Может быть, обратиться к услугам врача-эксперта? Типа сейчас он проанализирует и разложит мои проблемы по полочкам. Пригласит других специалистов, посидит с ними, хлопнет по рюмашке, а потом скажет: «Видишь ли, Дэн, случай запущенный и лечению не подлежит». Ну и на кой ляд мне сдался такой эксперт?
Нет, пускай врач меня просто выслушает. Пусть он думает, что мой клинический случай — это настоящий бестселлер, по которому Голливуд вскоре снимет гениальный блокбастер. Его хватит минут на десять, после чего он сладко заснет. Против такого расклада я совершенно не возражал. После меня ему все равно будут сниться кошмары.
И, наконец, последний претендент на внимание Дэна Корчагина — помощник-гуманист. Помощник-гуманист уверен, что спасительные силы находятся внутри нас, а все переживания содержат некий творческий элемент, способный вывести нас на самую светлую дорогу в своей жизни. И знаете, что самое главное? Он знает, в чем моя проблема. Потому что у него точно такие же проблемы.
Да ну их к черту, всех четверых! Сам с собой справлюсь. В первый раз, что ли?!
Костер приятно согревал, лес перестал пугать. Почему я так спокойно реагирую на то, что происходит? И почему воспринимаю это как нечто само собой разумеющееся?! Не то чтобы меня тревожила собственная черствость, я просто не понимал ее причины. Подумаешь, кто-то умер. Все мы когда-то умрем. Вот и я должен был вроде как захлебнуться. «Меня засосала опасная трясина…» Ан нет, выкарабкался! А кто-то не сумел. Но ведь это его проблемы, так?!

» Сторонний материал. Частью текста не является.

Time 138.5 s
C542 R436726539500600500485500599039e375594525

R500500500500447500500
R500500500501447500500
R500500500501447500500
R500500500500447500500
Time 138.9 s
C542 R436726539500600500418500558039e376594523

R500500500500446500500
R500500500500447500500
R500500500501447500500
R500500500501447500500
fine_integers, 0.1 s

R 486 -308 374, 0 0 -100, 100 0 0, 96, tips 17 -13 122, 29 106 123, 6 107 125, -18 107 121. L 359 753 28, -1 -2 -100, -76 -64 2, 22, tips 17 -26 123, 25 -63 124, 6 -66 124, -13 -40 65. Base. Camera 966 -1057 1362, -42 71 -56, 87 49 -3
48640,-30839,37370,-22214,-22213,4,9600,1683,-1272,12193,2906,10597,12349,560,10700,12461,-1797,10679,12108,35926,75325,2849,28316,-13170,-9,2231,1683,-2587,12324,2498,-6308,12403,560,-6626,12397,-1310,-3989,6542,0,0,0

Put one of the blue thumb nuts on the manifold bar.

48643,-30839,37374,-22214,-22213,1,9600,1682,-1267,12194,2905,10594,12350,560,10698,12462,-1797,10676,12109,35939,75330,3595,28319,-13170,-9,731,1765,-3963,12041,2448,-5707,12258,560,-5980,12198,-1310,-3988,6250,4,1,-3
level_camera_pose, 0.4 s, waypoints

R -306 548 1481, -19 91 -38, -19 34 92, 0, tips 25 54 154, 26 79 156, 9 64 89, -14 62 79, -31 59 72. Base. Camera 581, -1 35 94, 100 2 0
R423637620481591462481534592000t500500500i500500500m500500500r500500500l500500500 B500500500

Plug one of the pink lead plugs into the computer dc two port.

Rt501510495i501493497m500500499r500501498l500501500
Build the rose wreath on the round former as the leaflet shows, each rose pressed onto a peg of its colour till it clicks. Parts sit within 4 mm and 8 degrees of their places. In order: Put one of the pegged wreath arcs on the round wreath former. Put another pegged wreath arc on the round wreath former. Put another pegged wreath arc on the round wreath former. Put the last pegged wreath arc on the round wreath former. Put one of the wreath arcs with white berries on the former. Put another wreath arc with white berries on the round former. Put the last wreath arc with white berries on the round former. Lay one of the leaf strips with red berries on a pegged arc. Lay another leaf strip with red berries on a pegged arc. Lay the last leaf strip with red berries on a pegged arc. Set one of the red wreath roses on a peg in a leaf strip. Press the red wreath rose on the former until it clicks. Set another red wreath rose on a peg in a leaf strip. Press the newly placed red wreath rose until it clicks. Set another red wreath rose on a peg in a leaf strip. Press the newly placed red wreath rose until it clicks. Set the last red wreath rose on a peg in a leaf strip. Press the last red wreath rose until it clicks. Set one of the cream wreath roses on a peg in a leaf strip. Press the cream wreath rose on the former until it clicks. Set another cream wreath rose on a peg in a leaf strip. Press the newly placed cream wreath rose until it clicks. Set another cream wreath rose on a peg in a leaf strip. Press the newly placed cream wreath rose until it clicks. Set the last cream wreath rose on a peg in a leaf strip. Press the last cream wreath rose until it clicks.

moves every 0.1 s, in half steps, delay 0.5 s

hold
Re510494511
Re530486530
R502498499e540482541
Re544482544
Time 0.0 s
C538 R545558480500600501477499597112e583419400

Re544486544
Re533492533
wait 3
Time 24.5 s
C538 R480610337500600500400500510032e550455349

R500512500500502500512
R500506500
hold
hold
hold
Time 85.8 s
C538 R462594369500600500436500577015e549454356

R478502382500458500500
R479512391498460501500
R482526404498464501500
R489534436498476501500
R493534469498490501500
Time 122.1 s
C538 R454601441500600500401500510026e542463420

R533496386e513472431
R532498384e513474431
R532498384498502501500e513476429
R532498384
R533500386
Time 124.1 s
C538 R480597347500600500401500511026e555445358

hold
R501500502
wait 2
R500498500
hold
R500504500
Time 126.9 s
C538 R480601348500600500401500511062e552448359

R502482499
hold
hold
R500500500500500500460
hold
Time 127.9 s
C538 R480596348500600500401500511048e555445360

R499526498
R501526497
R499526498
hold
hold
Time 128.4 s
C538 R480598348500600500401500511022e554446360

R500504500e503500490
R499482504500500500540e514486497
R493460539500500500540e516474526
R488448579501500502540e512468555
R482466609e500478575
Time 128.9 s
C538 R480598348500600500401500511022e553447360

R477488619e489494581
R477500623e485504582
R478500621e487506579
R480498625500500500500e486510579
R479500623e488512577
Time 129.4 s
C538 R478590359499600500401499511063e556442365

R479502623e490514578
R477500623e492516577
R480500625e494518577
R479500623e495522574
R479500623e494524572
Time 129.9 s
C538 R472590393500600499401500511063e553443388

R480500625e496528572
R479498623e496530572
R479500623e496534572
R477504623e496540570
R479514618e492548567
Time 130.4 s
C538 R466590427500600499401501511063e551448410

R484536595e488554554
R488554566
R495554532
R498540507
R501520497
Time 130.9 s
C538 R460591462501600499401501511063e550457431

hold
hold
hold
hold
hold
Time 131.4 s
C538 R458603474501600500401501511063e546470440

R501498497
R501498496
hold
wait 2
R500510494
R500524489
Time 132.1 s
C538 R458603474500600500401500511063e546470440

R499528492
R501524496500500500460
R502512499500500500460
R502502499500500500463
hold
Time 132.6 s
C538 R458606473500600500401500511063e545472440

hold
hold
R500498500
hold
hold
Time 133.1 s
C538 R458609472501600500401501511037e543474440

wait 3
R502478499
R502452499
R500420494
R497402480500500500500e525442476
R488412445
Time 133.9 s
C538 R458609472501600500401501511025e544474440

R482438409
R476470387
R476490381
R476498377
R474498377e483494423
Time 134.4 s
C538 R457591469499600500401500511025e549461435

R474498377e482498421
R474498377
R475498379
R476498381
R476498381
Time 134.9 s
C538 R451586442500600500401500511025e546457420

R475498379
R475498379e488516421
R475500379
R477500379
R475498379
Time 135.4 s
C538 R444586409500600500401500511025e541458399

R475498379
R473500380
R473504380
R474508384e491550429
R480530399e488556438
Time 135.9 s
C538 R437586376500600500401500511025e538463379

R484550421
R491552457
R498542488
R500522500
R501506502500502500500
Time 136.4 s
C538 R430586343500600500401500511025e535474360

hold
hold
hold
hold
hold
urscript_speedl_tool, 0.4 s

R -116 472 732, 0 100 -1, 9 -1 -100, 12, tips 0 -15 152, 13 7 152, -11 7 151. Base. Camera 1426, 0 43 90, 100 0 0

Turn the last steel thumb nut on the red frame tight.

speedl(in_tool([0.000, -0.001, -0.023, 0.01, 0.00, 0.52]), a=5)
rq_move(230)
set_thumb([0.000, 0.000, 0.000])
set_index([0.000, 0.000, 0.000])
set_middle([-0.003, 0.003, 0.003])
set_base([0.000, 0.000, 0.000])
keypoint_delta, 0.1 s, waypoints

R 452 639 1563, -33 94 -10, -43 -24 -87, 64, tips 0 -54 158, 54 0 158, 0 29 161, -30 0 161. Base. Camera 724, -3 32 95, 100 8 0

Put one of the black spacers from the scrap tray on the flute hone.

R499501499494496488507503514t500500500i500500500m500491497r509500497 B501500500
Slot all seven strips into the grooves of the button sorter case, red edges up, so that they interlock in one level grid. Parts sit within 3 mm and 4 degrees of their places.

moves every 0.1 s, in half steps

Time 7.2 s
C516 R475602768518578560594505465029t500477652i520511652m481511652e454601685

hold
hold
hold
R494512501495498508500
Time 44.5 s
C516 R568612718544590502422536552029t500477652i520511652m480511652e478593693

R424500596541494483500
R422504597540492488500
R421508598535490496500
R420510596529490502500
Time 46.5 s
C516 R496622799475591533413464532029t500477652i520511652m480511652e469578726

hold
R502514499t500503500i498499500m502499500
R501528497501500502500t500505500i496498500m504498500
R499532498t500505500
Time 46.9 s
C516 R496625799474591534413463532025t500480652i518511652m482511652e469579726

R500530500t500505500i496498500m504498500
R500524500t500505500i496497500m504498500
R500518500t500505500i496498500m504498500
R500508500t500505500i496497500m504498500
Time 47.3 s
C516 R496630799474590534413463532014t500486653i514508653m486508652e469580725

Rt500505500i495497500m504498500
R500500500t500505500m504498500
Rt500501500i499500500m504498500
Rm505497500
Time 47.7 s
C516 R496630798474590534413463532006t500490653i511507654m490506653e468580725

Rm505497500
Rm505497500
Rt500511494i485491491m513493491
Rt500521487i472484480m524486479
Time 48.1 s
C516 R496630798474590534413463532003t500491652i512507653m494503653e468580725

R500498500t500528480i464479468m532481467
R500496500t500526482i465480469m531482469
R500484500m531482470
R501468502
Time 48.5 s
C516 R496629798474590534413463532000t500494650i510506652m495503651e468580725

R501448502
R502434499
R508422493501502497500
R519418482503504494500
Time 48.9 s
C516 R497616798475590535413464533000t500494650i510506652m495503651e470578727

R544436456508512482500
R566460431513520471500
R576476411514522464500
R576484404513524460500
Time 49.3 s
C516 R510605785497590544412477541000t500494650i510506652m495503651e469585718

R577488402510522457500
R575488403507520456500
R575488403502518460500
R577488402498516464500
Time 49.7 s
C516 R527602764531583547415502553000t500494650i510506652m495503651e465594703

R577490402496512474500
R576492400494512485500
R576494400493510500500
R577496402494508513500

Была у меня пациентка — из Питера. Днем работала в коммерческом банке, а по ночам любила убивать себя. Звали ее Софья, почти Мармеладова. Девушки из Питера особенные, даже когда они переезжают в Москву.
Соня была очень изобретательна в вопросах самоубийствах, но никогда не переходила опасной грани. Если травилась, то чуточку, если вешалась, то понарошку, если резала вены, то делала это очень красиво.
— Зачем играть со смертью? — спрашивал я. — Оставь ее в покое. Когда будет нужно, она сама тебя найдет.
— Ты не понимаешь, — она театрально ломала руки. — Смерть — не она, а он. Он, понимаешь?! И я ищу способы привлечь его внимание к себе. Смерть — самый лучший любовник.